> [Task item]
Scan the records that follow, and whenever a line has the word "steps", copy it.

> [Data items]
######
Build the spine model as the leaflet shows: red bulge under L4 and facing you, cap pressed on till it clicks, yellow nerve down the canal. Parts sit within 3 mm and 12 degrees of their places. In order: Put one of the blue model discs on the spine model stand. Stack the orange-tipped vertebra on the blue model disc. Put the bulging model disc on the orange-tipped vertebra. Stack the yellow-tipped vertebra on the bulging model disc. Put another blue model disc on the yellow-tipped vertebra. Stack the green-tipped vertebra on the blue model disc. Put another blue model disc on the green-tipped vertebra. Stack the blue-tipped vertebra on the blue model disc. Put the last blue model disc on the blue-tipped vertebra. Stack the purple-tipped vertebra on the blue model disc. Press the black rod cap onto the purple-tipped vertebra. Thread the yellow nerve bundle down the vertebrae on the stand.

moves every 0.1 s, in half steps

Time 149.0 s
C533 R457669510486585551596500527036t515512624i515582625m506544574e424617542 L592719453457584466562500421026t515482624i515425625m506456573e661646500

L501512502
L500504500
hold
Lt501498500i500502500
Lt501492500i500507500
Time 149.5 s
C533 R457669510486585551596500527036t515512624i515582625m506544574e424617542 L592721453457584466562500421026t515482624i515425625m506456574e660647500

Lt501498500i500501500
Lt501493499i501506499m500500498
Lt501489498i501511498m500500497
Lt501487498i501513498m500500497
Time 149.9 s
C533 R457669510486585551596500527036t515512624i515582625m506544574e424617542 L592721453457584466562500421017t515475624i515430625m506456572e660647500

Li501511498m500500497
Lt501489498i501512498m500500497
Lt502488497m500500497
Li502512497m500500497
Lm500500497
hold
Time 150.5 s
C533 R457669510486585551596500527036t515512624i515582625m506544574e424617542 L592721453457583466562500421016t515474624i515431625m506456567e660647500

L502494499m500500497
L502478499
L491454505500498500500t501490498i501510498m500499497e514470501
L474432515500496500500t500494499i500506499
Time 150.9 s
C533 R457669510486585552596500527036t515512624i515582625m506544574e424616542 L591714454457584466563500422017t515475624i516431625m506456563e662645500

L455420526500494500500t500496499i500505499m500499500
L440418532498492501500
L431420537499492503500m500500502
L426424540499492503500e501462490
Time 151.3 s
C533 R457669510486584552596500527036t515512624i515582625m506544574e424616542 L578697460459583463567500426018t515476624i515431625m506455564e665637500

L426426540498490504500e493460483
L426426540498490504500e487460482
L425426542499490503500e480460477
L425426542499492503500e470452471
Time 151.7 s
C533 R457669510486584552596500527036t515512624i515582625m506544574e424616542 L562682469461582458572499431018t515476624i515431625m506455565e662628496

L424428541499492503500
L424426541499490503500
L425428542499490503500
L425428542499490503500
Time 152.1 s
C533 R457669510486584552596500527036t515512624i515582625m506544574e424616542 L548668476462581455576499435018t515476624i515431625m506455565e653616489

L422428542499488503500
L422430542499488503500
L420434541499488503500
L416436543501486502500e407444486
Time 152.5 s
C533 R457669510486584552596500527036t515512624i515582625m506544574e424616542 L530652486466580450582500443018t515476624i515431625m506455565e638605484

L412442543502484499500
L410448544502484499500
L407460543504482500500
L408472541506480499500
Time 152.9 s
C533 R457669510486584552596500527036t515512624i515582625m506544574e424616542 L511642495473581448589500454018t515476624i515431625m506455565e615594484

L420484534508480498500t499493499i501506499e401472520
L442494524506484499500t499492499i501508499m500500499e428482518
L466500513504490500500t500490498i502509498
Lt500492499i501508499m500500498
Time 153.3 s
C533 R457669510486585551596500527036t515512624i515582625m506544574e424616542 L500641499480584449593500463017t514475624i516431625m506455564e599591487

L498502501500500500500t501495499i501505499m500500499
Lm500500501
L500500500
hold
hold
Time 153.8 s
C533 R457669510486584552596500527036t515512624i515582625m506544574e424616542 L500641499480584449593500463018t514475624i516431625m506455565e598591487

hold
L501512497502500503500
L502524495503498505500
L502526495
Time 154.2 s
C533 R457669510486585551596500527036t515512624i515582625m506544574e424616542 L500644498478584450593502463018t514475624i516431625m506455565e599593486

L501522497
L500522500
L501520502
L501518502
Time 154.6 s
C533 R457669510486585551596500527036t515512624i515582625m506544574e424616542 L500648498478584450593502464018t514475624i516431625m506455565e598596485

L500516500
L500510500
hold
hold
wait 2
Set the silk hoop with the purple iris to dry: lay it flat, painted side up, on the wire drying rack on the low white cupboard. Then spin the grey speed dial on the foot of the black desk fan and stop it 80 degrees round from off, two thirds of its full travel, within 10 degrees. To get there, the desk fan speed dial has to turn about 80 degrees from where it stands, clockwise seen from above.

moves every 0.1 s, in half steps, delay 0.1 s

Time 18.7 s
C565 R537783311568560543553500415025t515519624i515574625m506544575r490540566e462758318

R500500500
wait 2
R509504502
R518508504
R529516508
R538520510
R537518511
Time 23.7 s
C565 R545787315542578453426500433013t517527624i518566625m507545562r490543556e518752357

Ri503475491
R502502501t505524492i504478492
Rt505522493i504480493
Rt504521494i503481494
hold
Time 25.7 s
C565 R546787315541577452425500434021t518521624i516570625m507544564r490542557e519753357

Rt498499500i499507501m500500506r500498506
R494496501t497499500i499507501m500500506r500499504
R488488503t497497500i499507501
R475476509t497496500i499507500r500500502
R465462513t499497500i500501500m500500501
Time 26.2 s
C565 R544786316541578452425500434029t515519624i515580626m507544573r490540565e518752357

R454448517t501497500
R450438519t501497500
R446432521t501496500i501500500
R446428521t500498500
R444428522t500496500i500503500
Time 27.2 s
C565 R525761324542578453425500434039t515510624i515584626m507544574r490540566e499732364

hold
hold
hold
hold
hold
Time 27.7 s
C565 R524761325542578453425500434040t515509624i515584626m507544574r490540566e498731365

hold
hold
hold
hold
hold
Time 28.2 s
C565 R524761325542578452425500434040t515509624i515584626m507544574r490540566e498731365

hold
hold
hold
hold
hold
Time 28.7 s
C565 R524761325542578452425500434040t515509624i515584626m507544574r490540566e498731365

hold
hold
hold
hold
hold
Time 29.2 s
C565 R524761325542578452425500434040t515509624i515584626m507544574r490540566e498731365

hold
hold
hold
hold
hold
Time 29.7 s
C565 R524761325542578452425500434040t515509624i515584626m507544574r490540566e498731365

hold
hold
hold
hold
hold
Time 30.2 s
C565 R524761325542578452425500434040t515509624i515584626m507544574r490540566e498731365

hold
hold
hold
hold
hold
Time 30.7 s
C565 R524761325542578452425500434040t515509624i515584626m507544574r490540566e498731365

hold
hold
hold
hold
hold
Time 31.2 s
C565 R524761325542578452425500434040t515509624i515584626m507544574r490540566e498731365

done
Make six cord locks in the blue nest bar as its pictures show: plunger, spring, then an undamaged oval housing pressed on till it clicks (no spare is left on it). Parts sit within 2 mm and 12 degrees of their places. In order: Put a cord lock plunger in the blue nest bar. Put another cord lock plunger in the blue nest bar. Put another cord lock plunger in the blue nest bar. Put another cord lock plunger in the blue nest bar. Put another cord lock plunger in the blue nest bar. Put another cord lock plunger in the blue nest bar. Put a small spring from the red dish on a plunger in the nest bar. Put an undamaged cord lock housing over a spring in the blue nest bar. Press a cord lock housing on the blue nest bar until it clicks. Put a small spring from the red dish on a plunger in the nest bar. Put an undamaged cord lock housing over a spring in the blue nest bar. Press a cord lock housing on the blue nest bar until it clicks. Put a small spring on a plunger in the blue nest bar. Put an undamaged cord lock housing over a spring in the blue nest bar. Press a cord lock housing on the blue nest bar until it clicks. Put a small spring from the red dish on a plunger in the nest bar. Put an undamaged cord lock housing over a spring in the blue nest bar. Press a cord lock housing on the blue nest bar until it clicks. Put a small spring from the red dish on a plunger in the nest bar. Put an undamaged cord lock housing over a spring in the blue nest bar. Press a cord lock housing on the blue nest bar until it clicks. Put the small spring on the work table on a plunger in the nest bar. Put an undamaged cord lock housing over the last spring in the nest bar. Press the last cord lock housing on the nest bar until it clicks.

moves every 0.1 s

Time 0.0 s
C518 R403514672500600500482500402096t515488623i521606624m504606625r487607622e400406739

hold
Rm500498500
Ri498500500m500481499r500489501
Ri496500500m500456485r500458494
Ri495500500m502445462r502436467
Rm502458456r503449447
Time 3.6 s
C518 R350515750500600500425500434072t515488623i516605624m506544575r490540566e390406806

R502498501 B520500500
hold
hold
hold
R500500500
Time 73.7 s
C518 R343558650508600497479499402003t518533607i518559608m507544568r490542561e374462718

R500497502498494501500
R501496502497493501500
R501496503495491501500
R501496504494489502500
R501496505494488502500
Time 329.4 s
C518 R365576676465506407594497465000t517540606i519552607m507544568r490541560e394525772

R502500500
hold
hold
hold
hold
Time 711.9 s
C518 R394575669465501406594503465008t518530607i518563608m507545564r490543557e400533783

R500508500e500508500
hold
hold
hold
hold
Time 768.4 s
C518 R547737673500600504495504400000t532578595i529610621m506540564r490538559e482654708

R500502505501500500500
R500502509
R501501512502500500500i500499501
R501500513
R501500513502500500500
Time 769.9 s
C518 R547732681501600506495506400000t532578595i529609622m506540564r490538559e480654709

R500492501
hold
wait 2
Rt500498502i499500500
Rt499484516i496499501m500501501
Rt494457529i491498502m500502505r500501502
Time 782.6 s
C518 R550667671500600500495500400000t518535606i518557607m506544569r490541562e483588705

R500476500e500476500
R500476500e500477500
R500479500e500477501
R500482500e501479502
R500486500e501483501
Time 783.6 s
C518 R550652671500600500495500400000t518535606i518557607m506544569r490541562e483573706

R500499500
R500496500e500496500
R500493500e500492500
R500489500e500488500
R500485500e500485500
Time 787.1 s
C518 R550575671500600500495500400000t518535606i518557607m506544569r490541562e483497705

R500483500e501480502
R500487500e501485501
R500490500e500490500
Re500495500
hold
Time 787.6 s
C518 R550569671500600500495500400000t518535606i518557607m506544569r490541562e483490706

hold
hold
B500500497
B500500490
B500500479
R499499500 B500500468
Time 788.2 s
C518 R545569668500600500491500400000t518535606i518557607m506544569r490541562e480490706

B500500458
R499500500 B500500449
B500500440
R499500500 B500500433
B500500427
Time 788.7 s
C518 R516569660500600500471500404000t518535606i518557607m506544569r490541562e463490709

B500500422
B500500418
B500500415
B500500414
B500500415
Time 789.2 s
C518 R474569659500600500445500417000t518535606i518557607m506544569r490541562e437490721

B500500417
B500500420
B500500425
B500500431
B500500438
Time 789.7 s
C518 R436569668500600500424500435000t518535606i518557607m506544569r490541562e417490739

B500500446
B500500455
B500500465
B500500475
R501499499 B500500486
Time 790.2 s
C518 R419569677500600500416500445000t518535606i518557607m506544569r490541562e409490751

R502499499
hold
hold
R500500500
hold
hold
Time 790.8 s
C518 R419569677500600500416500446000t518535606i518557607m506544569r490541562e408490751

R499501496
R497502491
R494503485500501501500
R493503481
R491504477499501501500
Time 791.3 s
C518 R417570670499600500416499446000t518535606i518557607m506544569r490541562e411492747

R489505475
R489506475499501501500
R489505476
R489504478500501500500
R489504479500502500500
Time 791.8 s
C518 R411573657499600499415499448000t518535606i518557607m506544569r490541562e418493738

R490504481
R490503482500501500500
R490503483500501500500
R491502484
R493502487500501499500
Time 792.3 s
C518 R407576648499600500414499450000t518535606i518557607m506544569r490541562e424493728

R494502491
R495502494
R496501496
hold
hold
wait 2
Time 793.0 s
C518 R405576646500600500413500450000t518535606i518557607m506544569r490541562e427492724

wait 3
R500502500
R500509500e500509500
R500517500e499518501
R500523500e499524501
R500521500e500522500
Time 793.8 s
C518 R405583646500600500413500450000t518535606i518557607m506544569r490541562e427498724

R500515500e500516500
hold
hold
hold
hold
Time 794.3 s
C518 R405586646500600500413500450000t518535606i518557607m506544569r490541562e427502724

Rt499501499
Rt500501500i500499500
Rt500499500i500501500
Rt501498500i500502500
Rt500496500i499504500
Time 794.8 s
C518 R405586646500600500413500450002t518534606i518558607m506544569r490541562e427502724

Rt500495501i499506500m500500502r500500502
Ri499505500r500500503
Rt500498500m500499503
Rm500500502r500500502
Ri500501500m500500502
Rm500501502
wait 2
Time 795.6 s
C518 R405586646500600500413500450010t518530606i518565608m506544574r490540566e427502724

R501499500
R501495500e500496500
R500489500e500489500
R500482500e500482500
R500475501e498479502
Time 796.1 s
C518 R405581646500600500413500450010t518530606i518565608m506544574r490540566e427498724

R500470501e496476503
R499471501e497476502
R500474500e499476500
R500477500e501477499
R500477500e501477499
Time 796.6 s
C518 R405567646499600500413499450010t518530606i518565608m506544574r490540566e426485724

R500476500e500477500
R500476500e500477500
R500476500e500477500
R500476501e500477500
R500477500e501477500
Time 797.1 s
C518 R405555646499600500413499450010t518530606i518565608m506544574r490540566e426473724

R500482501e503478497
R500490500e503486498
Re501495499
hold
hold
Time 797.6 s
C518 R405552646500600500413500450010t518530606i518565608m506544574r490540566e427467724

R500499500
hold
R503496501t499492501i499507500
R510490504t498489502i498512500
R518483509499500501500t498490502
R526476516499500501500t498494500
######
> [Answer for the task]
moves every 0.1 s, in half steps
moves every 0.1 s, in half steps, delay 0.1 s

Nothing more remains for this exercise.